My dad clears his throat. “Caleb, it’s not you I have an issue with. Truly. You’re your mother’s son, and God knows, I adore her.” He looks up at Kristy, and she closes her eyes. “But…there’s so much to consider.”

“Like what?” I ask. “The fact that some biddies will gossip? That doesn’t bother us. It’s baseless, anyway.”

“Fine, then. What about the fact that you’re both twenty-one. You’re too young to—”

Finally, Kristy speaks. “I was 21 when I met Jesse. He was older, but I was in my last year of college. I loved him. Immediately, irrevocably, and unconditionally. My age had nothing to do with it.” She takes a breath. “And I love you, Brian.
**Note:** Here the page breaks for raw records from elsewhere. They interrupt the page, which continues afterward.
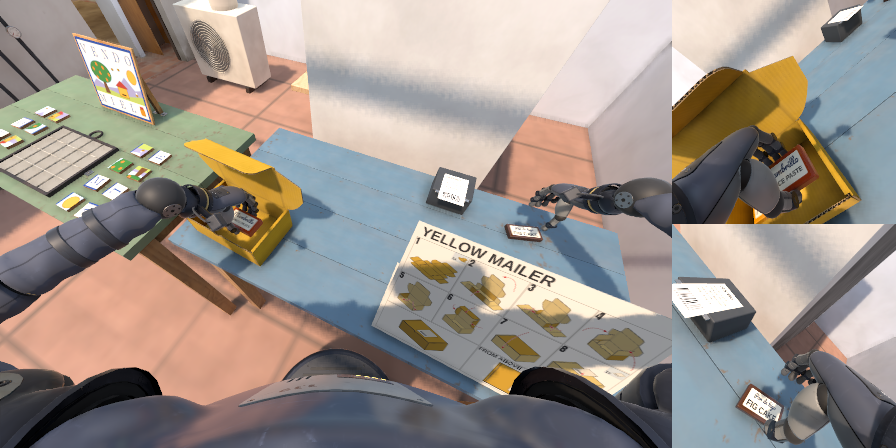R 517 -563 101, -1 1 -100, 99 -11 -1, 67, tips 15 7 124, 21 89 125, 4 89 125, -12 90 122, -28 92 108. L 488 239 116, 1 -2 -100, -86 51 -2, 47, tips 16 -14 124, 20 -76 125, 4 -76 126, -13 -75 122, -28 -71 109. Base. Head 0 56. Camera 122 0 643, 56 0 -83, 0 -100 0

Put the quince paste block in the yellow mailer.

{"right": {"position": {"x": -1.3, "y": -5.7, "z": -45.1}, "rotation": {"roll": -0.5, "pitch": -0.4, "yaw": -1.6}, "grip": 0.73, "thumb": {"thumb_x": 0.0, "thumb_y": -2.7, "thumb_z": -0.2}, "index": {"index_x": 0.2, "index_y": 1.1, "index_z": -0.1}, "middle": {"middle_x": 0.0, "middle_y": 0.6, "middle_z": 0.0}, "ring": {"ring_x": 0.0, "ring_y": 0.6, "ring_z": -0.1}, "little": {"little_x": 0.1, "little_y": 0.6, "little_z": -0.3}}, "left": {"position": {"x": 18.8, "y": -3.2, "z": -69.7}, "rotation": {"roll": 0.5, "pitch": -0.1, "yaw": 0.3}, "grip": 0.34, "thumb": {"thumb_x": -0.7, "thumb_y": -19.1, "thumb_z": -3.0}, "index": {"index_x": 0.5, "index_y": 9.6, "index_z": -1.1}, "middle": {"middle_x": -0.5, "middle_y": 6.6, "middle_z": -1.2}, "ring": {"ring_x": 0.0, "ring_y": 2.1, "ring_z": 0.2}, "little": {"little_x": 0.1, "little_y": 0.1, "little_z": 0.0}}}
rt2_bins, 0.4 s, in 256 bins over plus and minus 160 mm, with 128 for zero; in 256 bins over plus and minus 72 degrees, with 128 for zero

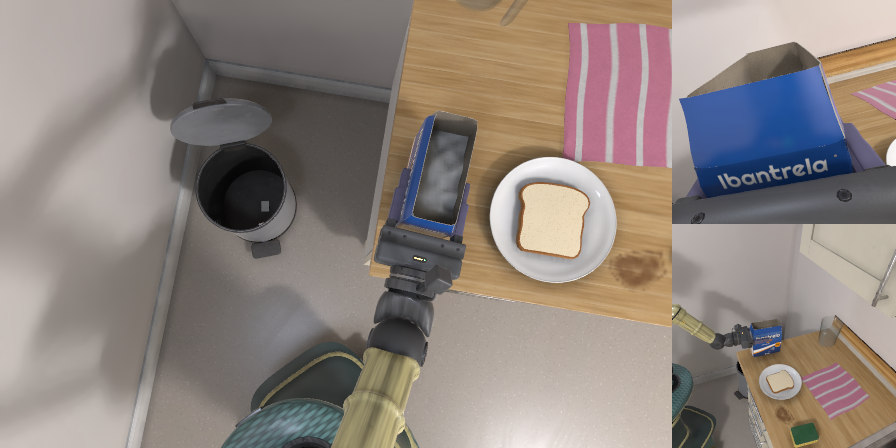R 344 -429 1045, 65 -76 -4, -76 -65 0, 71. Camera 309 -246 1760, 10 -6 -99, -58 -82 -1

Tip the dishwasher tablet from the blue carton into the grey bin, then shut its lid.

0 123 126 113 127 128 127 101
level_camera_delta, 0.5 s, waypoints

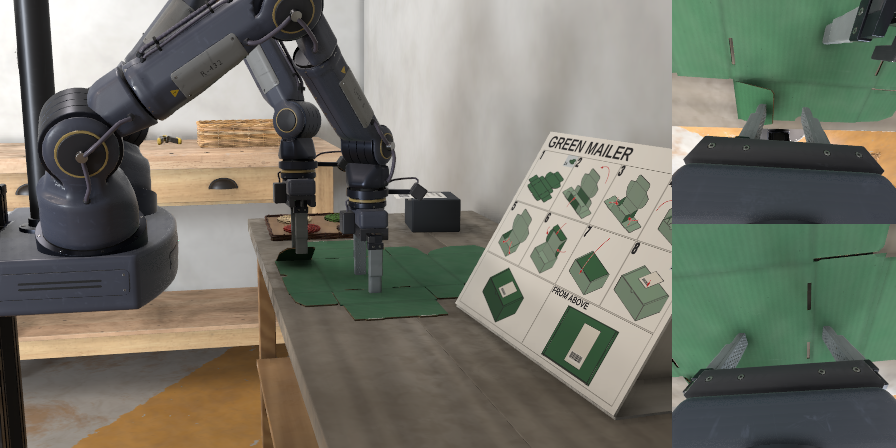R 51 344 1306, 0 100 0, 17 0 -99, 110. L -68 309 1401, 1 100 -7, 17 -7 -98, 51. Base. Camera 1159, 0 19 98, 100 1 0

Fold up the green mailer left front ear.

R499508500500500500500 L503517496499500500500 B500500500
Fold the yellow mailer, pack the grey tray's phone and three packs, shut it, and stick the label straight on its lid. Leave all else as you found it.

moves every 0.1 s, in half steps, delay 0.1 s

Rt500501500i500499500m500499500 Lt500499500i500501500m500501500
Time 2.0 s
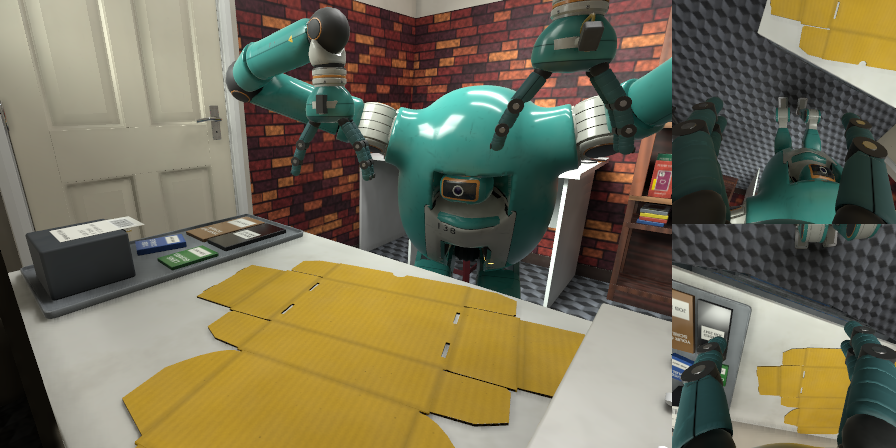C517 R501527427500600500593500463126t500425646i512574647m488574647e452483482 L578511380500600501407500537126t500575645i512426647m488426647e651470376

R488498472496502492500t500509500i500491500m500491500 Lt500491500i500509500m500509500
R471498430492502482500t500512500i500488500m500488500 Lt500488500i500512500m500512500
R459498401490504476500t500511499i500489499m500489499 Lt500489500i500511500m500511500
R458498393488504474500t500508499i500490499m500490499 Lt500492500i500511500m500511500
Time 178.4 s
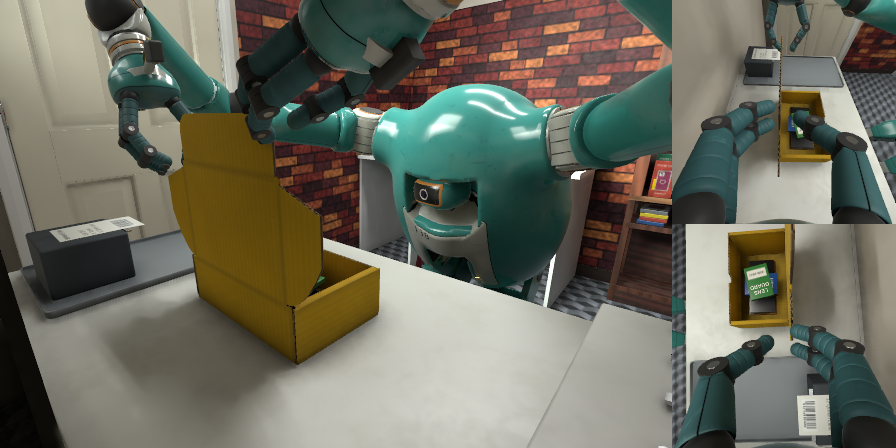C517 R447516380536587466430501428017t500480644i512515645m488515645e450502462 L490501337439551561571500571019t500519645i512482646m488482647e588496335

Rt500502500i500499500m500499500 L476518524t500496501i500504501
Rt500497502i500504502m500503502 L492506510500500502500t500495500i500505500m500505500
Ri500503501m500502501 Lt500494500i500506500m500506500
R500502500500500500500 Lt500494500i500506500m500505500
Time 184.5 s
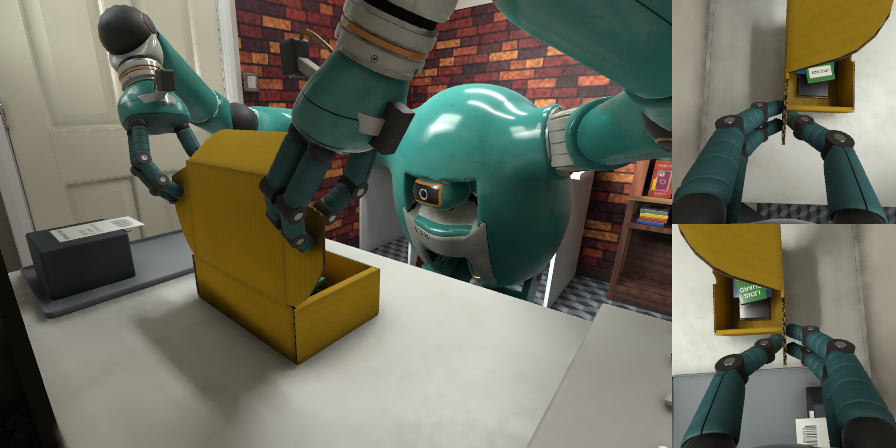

The night we met, I fell hard and fast. I couldn’t believe I was lucky enough to find love twice. I love you,” she repeats, “but I think you’re being stubborn and obstinate. I think you’re in danger of losing the best thing that’s ever happened to you—and that’s your daughter. If our children walk out of this house right now, I wouldn’t blame them. And I probably won’t speak to you for a few more days. But I will love you. Because that’s what love does—it stays. Even when things are hard, it stays.”

Caleb leans in and gives his mom a hug, and I walk over to join them. The visual is clear. Three of us in this room understand how fragile life is, and we choose love while we have it.

My dad is on the other end of the room, weighing the pros and cons, calculating all of it. I get that kind of caution. I am my father’s daughter, after all. But love doesn’t come with guarantees. And it’s worth the risk.

Standing, my dad paces back and forth in front of the window. “You love each other?” he asks.

“Of course we do,” I say, just as Caleb answers, “I love your daughter with all my heart.”

“Then I won’t stand in your way. But you will finish school, Lucy. I have an email into a friend who teaches at Bainbridge. I think—”

“I think I can handle it from here, Dad,” I say, knowing my words have layered meanings and that they can’t be easy for a father to hear.

“I suppose you can,” he acknowledges, walking toward me.